When a coordinator is configured, Crabbox records each remote command as a run history item. crabbox history lists those records and crabbox logs <run-id> prints retained remote output. Log retention is intentionally bounded so a noisy command cannot fill Durable Object storage.
Add --junit <path> or configure results.junit to attach JUnit XML summaries to the run record. crabbox results <run-id> then prints failed tests without reading the raw log.
Use crabbox sync-plan to inspect the same local manifest without leasing a box when a sync estimate looks unexpectedly large.
Flags:
--id <lease-id-or-slug>
--provider hetzner|aws|azure|ssh|blacksmith-testbox|daytona|islo
--target linux|macos|windows
--windows-mode normal|wsl2
--static-host <host>
--static-user <user>
--static-port <port>
--static-work-root <path>
--profile <name>
--class <name>
--type <provider-type>
--market spot|on-demand
--ttl <duration>
--idle-timeout <duration>
--desktop
--browser
--code
--tailscale
--tailscale-tags <comma-separated tags>
--tailscale-hostname-template <template>
--tailscale-auth-key-env <env-var>
--tailscale-exit-node <name-or-100.x>
--tailscale-exit-node-allow-lan-access
--network auto|tailscale|public
--keep
--no-sync
--sync-only
--force-sync-large
--shell
--checksum
--debug
--junit <comma-separated remote XML paths>
--reclaim
--timing-json
--blacksmith-org <org>
--blacksmith-workflow <file|name|id>
--blacksmith-job <job>
--blacksmith-ref <ref>
--idle-timeout controls inactivity expiry, default 30m. --ttl remains the maximum wall-clock lifetime, default 90m.
Crabbox records a local repo claim for each reused lease. If a lease is already claimed by another repo, use --reclaim to move the claim intentionally.
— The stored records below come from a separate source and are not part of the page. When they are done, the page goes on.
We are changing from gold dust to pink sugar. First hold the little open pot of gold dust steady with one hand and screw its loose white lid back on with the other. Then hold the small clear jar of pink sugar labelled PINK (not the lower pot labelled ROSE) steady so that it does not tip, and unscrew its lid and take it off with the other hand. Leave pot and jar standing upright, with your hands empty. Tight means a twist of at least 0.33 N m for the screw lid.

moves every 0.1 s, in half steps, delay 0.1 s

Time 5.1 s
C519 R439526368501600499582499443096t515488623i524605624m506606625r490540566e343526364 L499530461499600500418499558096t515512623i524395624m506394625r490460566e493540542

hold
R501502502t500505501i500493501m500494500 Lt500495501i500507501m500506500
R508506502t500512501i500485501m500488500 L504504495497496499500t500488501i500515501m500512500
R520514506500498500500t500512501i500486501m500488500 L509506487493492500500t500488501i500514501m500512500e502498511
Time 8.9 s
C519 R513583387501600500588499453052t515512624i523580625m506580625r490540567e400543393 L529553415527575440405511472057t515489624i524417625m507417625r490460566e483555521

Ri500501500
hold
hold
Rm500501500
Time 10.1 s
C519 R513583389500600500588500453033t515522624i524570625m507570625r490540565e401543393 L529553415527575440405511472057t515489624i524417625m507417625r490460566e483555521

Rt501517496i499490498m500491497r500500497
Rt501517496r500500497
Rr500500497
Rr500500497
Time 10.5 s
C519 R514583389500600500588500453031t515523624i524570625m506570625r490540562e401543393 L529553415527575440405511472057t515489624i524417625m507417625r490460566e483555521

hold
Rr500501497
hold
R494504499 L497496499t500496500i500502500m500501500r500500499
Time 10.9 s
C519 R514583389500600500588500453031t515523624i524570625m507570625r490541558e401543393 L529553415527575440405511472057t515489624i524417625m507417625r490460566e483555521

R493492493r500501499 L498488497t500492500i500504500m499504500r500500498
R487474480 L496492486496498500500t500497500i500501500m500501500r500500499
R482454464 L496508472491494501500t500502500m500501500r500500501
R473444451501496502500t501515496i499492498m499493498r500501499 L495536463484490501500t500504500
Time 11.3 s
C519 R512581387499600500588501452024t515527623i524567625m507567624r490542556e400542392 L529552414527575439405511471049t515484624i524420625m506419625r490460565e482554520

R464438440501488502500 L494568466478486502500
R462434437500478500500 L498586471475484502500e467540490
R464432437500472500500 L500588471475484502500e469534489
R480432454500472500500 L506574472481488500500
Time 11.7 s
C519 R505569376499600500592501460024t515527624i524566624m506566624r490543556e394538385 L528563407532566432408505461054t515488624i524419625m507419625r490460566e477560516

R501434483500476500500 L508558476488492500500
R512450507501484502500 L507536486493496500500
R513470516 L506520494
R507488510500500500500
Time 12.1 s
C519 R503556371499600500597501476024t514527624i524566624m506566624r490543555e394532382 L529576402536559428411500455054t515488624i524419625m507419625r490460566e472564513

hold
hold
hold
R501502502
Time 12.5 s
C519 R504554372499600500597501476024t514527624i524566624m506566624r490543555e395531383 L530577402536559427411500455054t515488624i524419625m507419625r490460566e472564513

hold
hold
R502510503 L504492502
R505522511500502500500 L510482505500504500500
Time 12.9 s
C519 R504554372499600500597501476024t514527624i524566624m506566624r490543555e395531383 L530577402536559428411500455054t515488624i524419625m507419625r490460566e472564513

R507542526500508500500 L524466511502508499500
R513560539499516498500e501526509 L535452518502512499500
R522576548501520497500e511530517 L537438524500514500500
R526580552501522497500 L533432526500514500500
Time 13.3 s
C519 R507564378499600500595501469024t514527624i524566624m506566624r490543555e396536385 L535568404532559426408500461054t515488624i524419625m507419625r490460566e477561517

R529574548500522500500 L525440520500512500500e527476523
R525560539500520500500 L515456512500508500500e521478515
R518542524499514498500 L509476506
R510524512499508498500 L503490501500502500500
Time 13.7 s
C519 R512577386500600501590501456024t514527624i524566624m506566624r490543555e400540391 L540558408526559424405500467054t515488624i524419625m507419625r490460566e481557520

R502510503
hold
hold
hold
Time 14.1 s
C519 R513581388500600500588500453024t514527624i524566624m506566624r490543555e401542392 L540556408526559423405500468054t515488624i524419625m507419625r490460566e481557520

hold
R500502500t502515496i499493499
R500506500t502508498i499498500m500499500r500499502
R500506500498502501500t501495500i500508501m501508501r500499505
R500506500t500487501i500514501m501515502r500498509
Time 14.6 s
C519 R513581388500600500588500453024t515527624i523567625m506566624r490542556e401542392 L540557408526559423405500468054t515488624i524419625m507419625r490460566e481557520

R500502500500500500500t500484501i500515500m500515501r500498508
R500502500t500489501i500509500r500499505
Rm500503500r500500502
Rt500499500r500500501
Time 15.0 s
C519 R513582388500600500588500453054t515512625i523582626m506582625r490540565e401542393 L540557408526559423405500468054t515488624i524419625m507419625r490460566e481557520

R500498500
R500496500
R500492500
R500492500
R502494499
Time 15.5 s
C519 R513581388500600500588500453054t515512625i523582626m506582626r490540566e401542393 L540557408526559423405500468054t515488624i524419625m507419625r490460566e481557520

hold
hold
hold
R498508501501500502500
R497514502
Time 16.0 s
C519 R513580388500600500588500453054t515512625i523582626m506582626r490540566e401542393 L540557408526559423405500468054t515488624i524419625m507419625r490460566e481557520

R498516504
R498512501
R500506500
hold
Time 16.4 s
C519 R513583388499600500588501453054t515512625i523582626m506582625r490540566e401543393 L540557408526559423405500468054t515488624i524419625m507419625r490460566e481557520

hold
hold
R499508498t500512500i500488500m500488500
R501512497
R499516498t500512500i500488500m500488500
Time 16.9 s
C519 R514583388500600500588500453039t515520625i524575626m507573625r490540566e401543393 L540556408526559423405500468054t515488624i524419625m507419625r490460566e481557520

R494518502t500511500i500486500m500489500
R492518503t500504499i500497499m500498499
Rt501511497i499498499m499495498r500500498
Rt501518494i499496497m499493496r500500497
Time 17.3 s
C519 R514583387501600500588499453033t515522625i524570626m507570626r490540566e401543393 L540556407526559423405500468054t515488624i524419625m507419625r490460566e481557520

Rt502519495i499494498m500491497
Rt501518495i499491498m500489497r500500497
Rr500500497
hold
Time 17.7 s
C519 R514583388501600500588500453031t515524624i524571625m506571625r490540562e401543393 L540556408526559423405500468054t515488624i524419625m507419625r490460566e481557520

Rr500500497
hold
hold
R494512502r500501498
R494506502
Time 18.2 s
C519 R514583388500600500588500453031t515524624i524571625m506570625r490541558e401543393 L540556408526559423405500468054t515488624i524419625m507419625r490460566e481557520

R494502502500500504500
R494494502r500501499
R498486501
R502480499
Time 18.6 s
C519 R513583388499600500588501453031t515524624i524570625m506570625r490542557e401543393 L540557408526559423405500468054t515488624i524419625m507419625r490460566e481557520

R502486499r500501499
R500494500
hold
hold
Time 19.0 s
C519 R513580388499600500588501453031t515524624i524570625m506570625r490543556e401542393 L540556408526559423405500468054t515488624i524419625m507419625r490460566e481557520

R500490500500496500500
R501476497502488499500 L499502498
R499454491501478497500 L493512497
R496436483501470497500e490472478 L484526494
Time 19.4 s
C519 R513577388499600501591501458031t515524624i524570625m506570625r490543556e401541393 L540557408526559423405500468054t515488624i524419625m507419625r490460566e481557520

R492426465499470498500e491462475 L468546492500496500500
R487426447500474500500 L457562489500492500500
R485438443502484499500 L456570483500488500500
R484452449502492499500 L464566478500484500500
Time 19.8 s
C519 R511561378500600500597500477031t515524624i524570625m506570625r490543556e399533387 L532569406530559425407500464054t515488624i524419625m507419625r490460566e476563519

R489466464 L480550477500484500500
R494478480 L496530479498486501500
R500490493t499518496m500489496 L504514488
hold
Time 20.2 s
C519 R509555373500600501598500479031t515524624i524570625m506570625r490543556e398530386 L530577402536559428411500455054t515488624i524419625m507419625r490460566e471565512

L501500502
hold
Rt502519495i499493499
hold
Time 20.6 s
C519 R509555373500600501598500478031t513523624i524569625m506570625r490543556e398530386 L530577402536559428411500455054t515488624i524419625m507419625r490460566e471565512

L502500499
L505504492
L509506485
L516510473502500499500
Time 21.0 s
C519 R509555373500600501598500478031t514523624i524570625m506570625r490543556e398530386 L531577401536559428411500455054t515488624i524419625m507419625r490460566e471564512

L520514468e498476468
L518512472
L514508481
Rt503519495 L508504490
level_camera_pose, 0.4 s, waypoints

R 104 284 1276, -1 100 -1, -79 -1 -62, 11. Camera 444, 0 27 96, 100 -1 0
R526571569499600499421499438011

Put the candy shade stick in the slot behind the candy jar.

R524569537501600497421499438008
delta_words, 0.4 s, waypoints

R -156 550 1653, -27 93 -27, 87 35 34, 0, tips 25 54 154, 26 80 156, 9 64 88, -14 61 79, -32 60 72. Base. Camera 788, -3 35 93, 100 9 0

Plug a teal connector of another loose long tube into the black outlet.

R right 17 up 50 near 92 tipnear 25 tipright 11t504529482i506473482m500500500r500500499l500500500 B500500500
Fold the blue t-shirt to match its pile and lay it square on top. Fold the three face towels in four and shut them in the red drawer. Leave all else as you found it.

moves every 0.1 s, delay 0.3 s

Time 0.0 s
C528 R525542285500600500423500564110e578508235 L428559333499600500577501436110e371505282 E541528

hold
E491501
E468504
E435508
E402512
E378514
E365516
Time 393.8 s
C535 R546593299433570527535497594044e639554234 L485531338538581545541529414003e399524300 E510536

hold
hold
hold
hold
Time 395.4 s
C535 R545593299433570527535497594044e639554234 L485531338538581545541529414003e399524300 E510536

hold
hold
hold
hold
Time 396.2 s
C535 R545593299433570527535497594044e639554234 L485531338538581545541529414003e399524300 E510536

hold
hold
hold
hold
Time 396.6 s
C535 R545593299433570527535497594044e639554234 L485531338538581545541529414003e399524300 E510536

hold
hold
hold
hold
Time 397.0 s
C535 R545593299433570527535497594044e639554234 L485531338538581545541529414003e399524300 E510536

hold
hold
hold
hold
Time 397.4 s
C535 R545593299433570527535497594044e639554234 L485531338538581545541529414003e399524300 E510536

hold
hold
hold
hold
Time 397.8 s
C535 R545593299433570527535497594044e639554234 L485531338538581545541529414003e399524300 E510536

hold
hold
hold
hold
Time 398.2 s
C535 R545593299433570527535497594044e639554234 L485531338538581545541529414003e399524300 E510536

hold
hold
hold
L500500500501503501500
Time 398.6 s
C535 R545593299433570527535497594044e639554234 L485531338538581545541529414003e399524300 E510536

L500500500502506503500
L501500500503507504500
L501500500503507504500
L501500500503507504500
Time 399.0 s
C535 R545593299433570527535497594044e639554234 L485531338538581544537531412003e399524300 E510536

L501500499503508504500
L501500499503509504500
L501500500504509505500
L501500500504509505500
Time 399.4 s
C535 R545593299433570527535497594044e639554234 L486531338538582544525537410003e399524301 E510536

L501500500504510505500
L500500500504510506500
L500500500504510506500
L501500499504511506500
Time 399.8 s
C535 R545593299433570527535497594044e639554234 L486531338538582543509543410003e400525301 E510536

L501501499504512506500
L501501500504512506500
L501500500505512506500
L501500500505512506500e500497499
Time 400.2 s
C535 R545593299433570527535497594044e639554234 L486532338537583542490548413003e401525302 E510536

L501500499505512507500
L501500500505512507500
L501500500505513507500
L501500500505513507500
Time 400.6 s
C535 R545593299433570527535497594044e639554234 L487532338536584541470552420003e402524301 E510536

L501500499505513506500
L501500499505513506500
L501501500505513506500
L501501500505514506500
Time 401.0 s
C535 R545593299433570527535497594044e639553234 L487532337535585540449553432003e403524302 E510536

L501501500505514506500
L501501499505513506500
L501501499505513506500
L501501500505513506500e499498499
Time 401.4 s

--code provisions or requires a Linux lease with code-server installed. Use
crabbox code --id <lease> to expose the editor through the authenticated
portal.
For AWS one-shot leases, --market overrides capacity.market for this run.
Explicit --type keeps exact-type semantics; Crabbox reports why that type
failed rather than falling back to a different size.
Blacksmith Testbox mode does not support --sync-only; Blacksmith owns its own sync behavior.